THE OBVIOUS: She gets hot and aroused from the mounting sexual tension

THE SHIFTMAN: Because you are taking control of how and when she derives sexual pleasure, you are assuming the male role of DIRECT the interaction and control her body.

As you try less and less and become more in control of the sexual interaction, and more in control of HER sexual feelings and responses, she will become much more deeply sexually aroused than she may have been in the past.

And, more importantly, she will feel more Sexual Confidence towards you, which will eventually make her SURVIVE to you… this will ultimately make it possible for you to orgasm at will.

This does not happen quickly. it is a process

The first step is to do the things that make her feel your masculine power.

As I mentioned earlier, TEASING is a great way to start this process.

Biting her on the back of the neck (you don’t have to do it hard enough to leave a mark!) is another powerful turn-on for women because it’s a primal, instinctive signal of your dominance.

Before you even get into bed, picking her up and tossing her over your shoulder and spinning her around until she cracks up is the kind of masculinity display that will make her that much more receptive to you in the bedroom.

And when you’re in bed, the safe, strong yet gentle way you put your hands on his body can communicate a world of masculine sexual confidence. And that’s better than all the sex advice I can give you.

Earn her sexual confidence

So is it about eye contact and creating intimacy…or is it about being masculine and dominant?

Actually, they are two sides of the same coin.

For many pre-orgasmic women, the problem is simply that they can’t let it go…they can’t give themselves permission to come. They are often unaware of this fact, but to other women…she knows that she is about to cum…and she can tell that there is a great deal of pleasure right on the other side of where she is… SHE IS AFRAID OF FRIGHT.

It’s like that feeling you get when you get to the top of the roller coaster and it’s about to go down that first steep drop…

It’s scary, but you have no choice by then, you go overboard…

And when you do, you SCREAM… and you have a

GOOD TIME.

OBJECTIVE…

Imagine if there was a button on roller coasters that people could press, just as they reached the top of the first hill, that would allow them to stop the ride so they could get off.

Now everyone who got on that roller coaster got on it because they expected to have a lot of fun… But I’m willing to bet if there was a button like that… A LOT OF PEOPLE WOULD PRESS IT AND GET OUT OF THE RIDE.

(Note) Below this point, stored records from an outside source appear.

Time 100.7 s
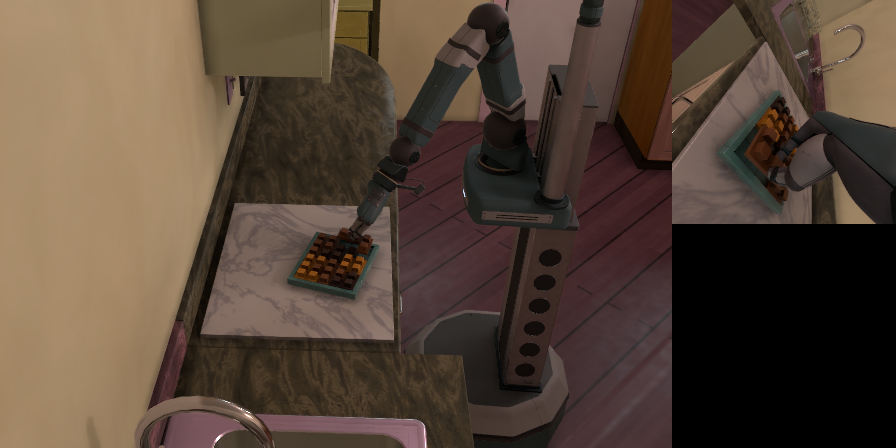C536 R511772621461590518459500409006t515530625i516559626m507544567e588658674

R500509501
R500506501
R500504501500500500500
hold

That’s EXACTLY what happens to many women who haven’t had their first orgasm. So what can you do about it? You need to gain his SEXUAL TRUST so that he can fully SURRENDER himself to you. Once he does that, instead of giving himself permission to come, he’ll hand that permission over to YOU…allow YOU to make the decision to let you go.

Sexual trust, as I define it, is not the same thing as trust in a relationship or the kind of trust issues you talk about when it comes to marital issues. It’s not about honesty or knowing you won’t cheat or hurt her. It’s about her trusting your ability to get her safely to a place where she’ll lose control and get her back safely without her experiencing any weirdness or embarrassment.

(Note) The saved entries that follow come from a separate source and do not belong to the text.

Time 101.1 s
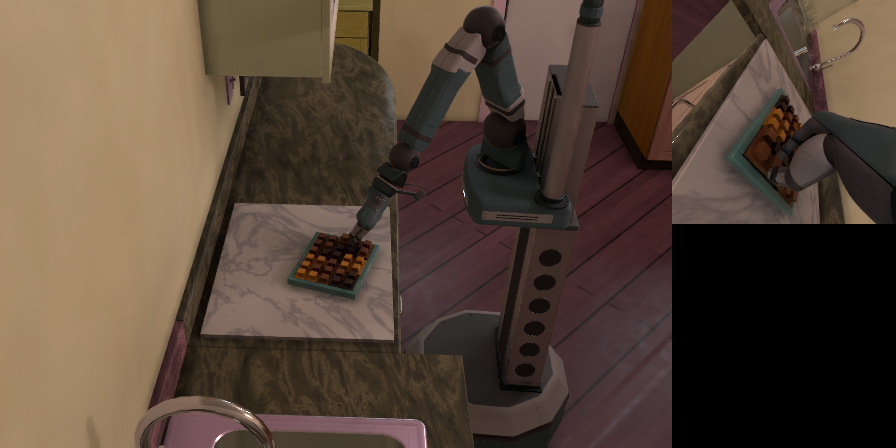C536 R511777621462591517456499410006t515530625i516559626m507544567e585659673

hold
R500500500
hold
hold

Sometimes I use the analogy of an airline pilot.

Would you rather have a pilot who is honest and of the highest integrity… who you could leave alone in a room with a bag full of money and know that he would never give in to temptation?

Or would you rather get on the plane with a guy who may be a bit of a jerk, but has flown thousands of hours in the worst weather conditions and landed planes at the most technically challenging airports during hurricanes without ever having a safety incident?

Who would you trust to drive you home on your next vacation?

Sexual confidence works the same way.

And winning requires competence, trust and determination…as well as tenderness, intimacy and communication.